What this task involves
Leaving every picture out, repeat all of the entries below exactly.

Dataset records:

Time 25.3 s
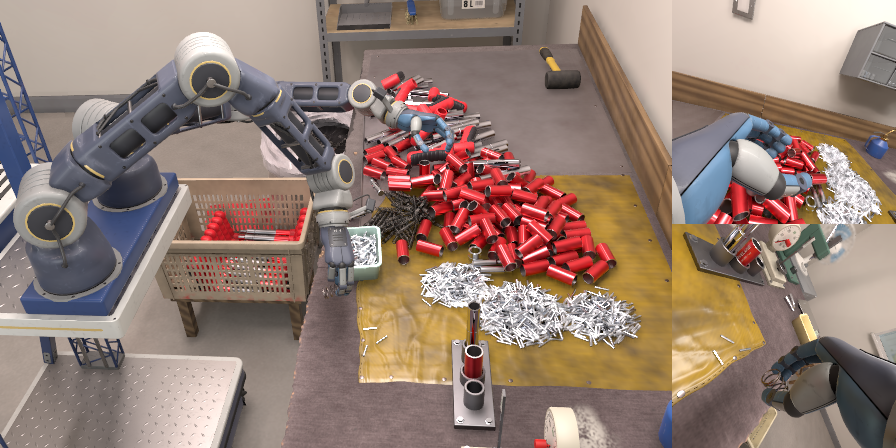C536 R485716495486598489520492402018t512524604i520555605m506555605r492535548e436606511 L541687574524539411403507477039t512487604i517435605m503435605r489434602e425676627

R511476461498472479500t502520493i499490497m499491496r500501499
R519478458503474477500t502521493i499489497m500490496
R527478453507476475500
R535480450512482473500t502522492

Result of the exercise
Time 25.3 s
C536 R485716495486598489520492402018t512524604i520555605m506555605r492535548e436606511 L541687574524539411403507477039t512487604i517435605m503435605r489434602e425676627

R511476461498472479500t502520493i499490497m499491496r500501499
R519478458503474477500t502521493i499489497m500490496
R527478453507476475500
R535480450512482473500t502522492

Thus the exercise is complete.